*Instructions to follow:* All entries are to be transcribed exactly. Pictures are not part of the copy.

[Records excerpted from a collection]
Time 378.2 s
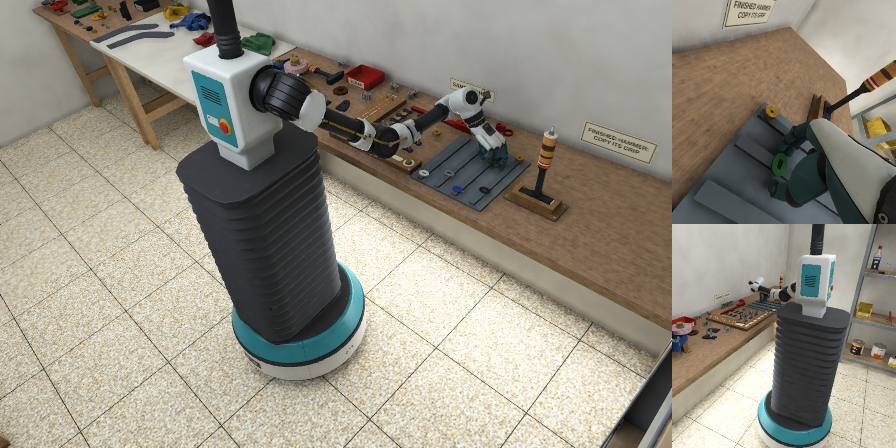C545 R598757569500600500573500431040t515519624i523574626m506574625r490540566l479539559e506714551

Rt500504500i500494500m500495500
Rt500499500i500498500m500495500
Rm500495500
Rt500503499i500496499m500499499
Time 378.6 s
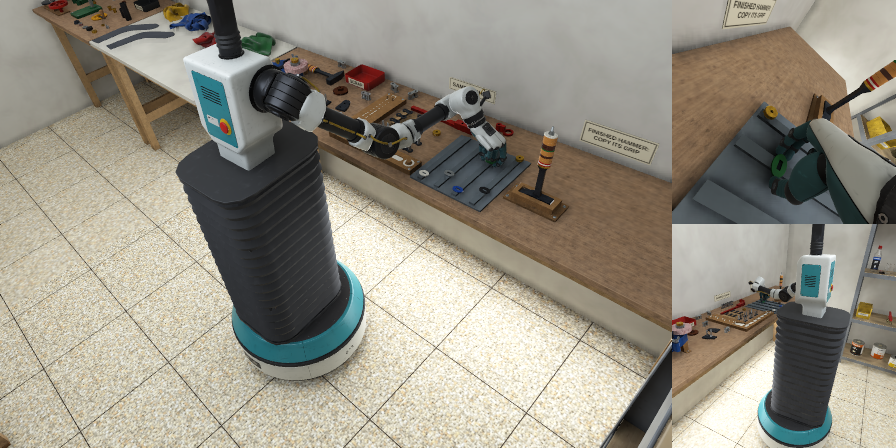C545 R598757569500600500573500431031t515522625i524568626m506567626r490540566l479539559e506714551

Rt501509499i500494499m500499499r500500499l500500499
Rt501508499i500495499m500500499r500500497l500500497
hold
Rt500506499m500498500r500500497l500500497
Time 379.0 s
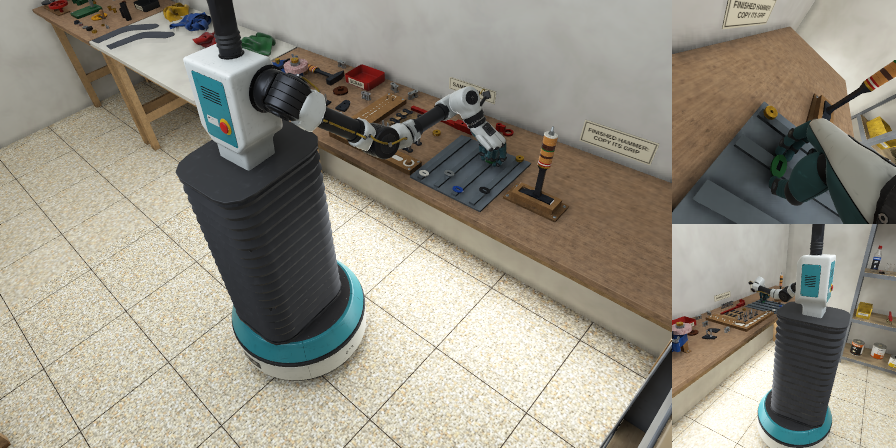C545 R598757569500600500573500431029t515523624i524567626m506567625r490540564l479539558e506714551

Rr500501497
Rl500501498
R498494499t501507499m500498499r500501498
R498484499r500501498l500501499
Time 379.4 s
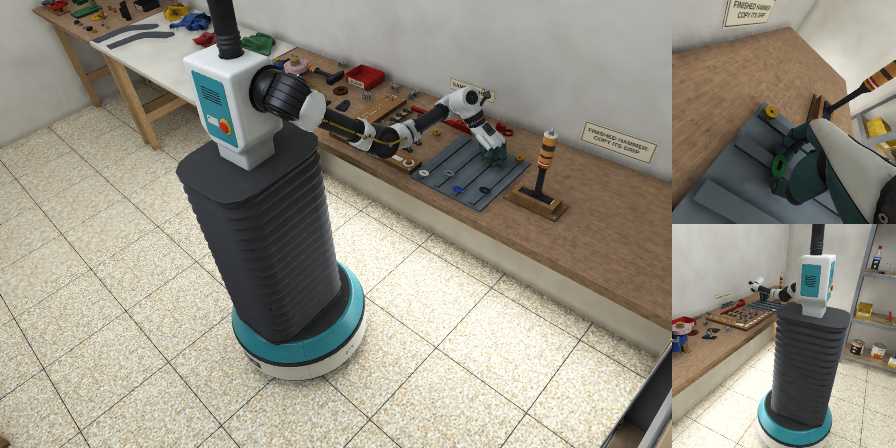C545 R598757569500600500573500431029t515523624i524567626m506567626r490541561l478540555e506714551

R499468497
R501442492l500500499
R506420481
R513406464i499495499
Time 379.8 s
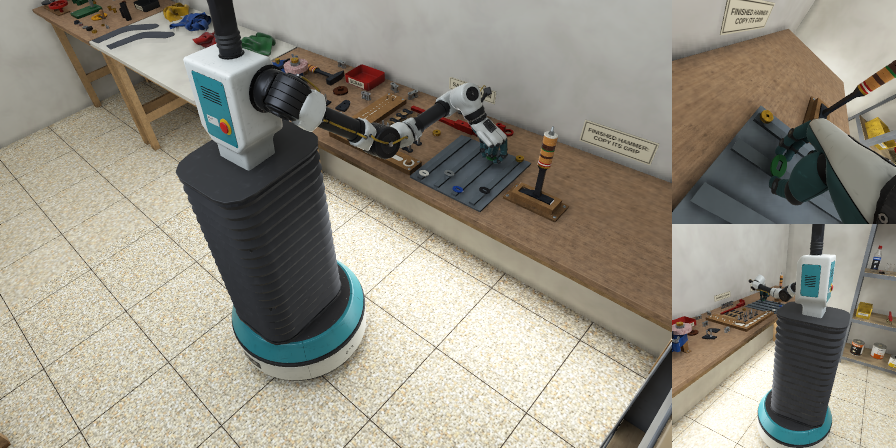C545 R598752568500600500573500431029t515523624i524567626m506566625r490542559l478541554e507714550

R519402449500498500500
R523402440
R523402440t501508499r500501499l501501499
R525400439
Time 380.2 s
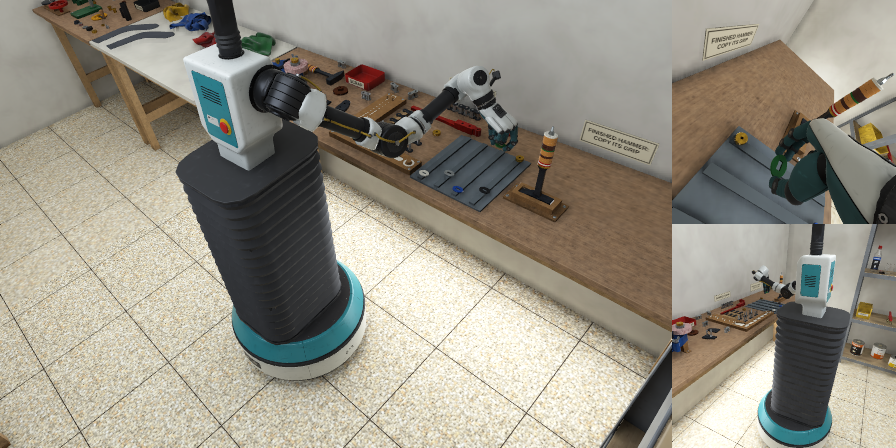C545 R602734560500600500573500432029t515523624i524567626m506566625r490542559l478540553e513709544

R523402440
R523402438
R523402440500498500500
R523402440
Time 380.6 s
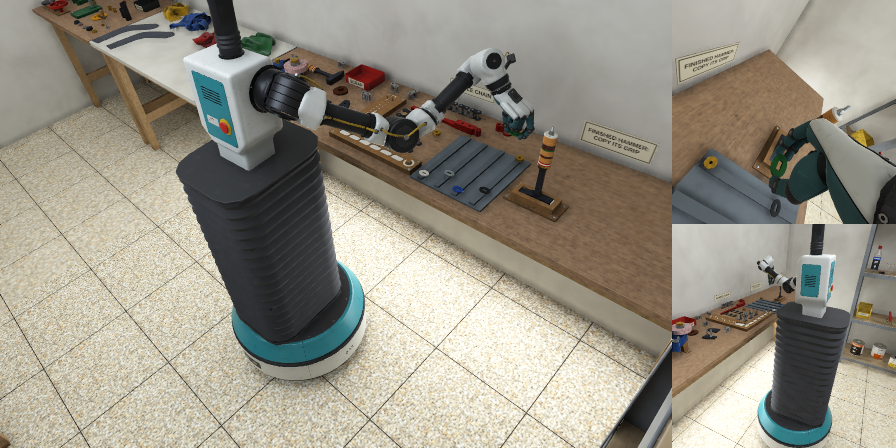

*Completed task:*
Time 378.2 s
C545 R598757569500600500573500431040t515519624i523574626m506574625r490540566l479539559e506714551

Rt500504500i500494500m500495500
Rt500499500i500498500m500495500
Rm500495500
Rt500503499i500496499m500499499
Time 378.6 s
C545 R598757569500600500573500431031t515522625i524568626m506567626r490540566l479539559e506714551

Rt501509499i500494499m500499499r500500499l500500499
Rt501508499i500495499m500500499r500500497l500500497
hold
Rt500506499m500498500r500500497l500500497
Time 379.0 s
C545 R598757569500600500573500431029t515523624i524567626m506567625r490540564l479539558e506714551

Rr500501497
Rl500501498
R498494499t501507499m500498499r500501498
R498484499r500501498l500501499
Time 379.4 s
C545 R598757569500600500573500431029t515523624i524567626m506567626r490541561l478540555e506714551

R499468497
R501442492l500500499
R506420481
R513406464i499495499
Time 379.8 s
C545 R598752568500600500573500431029t515523624i524567626m506566625r490542559l478541554e507714550

R519402449500498500500
R523402440
R523402440t501508499r500501499l501501499
R525400439
Time 380.2 s
C545 R602734560500600500573500432029t515523624i524567626m506566625r490542559l478540553e513709544

R523402440
R523402438
R523402440500498500500
R523402440
Time 380.6 s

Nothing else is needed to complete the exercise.